# Partial derivatives and graphs

- [Voiceover] Hello everyone.
So I have here the graph of a two-variable function
and I'd like to talk about how you can interpret
the partial derivative of that function.
So specifically, the function
that you're looking at is f of x, y
is equal to x squared times y
plus sine of y.
And the question is, if I take the partial derivative
of this function, so maybe I'm looking at
the partial derivative of f with respect to x,
and let's say I want to do this at negative one, one
so I'll be looking at the partial derivative
at a specific point.
How do you interpret that on this whole graph?
First, let's consider where the point negative one, one is.
If we're looking above,
this is our x-axis, this is our y-axis
the point negative one, one
is sitting right there.
So negative one, move up one
and it's the point that's sitting on the graph.
And the first thing you might do
is you say well, when we're taking the partial derivative
with respect to x, we're going to pretend
that y is a constant
so let's actually just go ahead and evaluate that.
When you're doing this,
x squared looks like a variable,
y looks like a constant,
sine of y also looks like a constant.
So this is going to be...
We differentiate x squared
and that's two times x times y which is like a constant,
and then the derivative of a constant there is zero
and we're evaluating this whole thing
at x is equal to negative one and y is equal to one.

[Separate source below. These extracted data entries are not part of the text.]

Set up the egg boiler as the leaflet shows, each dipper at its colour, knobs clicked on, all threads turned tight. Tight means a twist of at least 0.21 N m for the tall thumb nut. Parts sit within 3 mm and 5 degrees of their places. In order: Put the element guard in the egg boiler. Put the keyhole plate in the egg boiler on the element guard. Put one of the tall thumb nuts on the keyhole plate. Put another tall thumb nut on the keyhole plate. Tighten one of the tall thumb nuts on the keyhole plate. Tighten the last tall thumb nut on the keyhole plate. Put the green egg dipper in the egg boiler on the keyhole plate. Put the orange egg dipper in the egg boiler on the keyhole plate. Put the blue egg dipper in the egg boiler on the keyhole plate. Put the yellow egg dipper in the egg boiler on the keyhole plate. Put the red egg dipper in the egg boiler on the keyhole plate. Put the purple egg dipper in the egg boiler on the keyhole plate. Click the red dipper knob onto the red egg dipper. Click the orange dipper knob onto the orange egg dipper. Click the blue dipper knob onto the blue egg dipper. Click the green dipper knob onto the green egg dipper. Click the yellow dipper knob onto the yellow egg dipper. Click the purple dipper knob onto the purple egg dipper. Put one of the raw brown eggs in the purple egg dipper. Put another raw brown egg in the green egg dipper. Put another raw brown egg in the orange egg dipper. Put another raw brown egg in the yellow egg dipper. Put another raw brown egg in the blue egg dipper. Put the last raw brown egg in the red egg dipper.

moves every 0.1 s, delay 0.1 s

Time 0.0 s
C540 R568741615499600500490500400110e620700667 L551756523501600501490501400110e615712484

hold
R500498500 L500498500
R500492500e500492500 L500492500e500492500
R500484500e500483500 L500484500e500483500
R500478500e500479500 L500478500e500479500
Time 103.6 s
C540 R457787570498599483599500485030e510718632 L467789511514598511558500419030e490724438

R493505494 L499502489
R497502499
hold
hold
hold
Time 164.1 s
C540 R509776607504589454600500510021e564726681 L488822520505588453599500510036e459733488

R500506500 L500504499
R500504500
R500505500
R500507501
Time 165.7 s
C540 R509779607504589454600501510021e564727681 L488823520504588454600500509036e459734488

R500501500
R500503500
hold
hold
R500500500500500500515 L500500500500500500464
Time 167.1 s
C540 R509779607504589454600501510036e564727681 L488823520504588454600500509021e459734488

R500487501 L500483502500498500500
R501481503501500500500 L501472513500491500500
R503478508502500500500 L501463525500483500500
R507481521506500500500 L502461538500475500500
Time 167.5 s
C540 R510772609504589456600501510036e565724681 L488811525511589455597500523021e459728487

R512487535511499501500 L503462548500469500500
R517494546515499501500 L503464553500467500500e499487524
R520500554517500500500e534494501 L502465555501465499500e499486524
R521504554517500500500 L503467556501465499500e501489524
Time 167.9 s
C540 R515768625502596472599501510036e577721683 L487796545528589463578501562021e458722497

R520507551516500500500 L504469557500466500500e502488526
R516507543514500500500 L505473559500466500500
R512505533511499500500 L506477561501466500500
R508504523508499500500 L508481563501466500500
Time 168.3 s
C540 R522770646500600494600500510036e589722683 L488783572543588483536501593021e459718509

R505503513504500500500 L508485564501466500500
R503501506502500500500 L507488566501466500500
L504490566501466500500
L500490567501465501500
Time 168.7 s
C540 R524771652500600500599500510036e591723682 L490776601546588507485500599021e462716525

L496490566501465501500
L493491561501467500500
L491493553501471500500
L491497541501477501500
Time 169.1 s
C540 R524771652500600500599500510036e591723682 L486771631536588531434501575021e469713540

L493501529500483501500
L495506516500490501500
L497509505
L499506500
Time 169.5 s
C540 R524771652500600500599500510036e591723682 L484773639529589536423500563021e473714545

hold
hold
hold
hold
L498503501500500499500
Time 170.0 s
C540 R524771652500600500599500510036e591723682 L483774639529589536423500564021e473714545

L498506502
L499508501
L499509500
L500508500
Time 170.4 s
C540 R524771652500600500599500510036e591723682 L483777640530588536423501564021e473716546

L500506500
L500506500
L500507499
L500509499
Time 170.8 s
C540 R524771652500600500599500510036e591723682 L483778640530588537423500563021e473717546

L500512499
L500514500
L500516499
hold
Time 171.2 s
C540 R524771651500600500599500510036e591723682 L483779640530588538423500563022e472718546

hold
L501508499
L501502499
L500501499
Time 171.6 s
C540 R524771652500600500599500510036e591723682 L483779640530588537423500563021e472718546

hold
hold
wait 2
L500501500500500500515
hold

So when we actually plug that in,
it would be two times negative one multiplied by one,
which is two... Negative two, excuse me.
But what does that mean, right?
We evaluate this, and maybe you're thinking
this is kind of slight nudge in the x direction,
this is the resulting nudge of f.
What does that mean for the graph?
Well first of all, treating y as a constant
is basically like slicing the whole graph
with a plane that represents a constant y value.
So this is the y-axis,
and the plane that cuts it perpendicularly
that represents a constant y value.
This one represents the constant y value one
but you could imagine sliding the plane back and forth
and that would represent various different y values.
So for the general partial derivative,
you can imagine whichever one you want
but this one is y equals one
and I'll go ahead and slice the actual graph at that point
and draw a red line.
And this red line is basically
all the points on the graph where y is equal to one.
So I'll emphasize that... where y is equal to one.
This is y is equal to one.
So, when we're looking at that
we can actually interpret the partial derivative as a slope
because we're looking at the point here,
we're asking how the function changes
as we move in the x direction.
From single variable calculus, you might be familiar
with thinking of that as the slope of a line
I could say you're starting here,
you consider some nudge over there, just some tiny step.
I'm drawing it as a sizable one
but you imagine it as a really small step, as your dx,
and then the distance to your function here
the change in the value of your function...
I said dx, but I should say partial x or del x... Partial f.
And as that tiny nudge gets smaller and smaller,
this change here is going to correspond
with what the tangent line does, and that's why
you have this rise over run feeling for the slope.
And you look at that value, and the line itself
looks like it has a slope of about negative two
so it should actually make sense that we get
negative two over here given what we're looking at.
But let's do this
with the partial derivative with respect to y.
Let's erase what we've got going on here
and I'll go ahead and move the graph back to what it was,
get rid of these guys,
so now we're no longer slicing with respect to y,
but instead let's say we slice it with a constant x value.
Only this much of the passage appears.